BBC News Brasil - Como o senhor vê a
autonomia e o posicionamento do chanceler, colocando em perspectiva a
influência que um dos filhos do presidente, Eduardo Bolsonaro, tem sobre a
política externa brasileira?
Ricupero - Entre o Ernesto Araújo, o Eduardo Bolsonaro, o
Filipe (Martins), os outros, não há diferença. Eles são todos fanáticos da
mesma seita.
É possível até que,
se houvesse uma divergência entre eles, o Ernesto teria que se submeter, mas
acredito até que espontaneamente ele já é submisso. Porque é farinha do mesmo
saco. Não vejo muitas diferenças entre eles, nem que alguns deles esteja com
consciência de manter um espaço autônomo.

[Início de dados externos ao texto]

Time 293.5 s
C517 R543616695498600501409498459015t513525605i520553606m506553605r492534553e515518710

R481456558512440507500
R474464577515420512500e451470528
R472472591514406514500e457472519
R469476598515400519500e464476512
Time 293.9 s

BBC News Brasil - Como o senhor
definiria a política externa do Brasil hoje?
Ricupero - É uma política totalmente alienada da realidade
internacional e brasileira.
Porque a base de
toda política externa é uma visão da realidade, do meio em que você vai agir.
Uma interpretação correta desse mundo, de quais são seus problemas, suas
ameaças, mas também suas oportunidades.
Esse é o primeiro
ponto. O segundo é: dentro desse quadro internacional da realidade, essa
política externa tem que definir os objetivos nacionais. O Brasil não está
ameaçado por ninguém. Ele não tem problemas de segurança, não tem porque se
preparar para uma guerra.
Qual problema do
Brasil? É o subdesenvolvimento, o crescimento econômico, a inclusão social.

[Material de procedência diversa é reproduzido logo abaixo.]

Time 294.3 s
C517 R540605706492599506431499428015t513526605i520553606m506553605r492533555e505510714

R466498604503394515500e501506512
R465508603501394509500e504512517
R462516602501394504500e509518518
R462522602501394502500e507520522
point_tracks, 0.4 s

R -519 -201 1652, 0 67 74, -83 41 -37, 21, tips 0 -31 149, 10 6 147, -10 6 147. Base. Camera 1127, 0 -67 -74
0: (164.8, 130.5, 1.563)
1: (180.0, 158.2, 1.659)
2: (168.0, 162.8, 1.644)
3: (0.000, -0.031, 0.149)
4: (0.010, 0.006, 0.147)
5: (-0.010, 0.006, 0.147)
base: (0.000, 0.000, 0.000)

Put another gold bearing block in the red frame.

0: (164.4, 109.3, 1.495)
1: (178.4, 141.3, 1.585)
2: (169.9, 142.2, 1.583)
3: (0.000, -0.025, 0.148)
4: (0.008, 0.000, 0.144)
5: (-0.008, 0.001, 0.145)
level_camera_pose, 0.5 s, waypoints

Para isso, ele precisa crescer na sua economia. E pra isso ele precisa de
mercados, de investimentos.
BBC News Brasil - A gente deveria
estar mais focado em atrair investimentos, então?
Ricupero - Atrair investimentos que permitam aumentar as
exportações, conquistar novos mercados.
Ora, o Brasil faz
exatamente o contrário. Esse pessoal que tá no governo, eles têm uma visão, que
é uma realidade virtual, de que o mundo é uma conspiração contra a cultura
judaico-cristã, uma conspiração de certas forças obscuras, como o globalismo
das Nações Unidas, que querem impor as políticas de gênero, querem impor o
casamento gay, o aborto... querem destruir a família. Eles acham que o mundo é
isso.
Eles não veem que o
mundo é outra coisa, muito mais complexa, em que há o problema da competição
China-EUA, mas uma competição na qual o Brasil não tem por que escolher um lado
ou outro, porque o nosso interesse é ter boa relação com ambos.
É uma política externa
alienada do mundo, porque tem uma visão distorcida, de um mundo que não existe
- a não ser na fantasia do Olavo de Carvalho e de outros.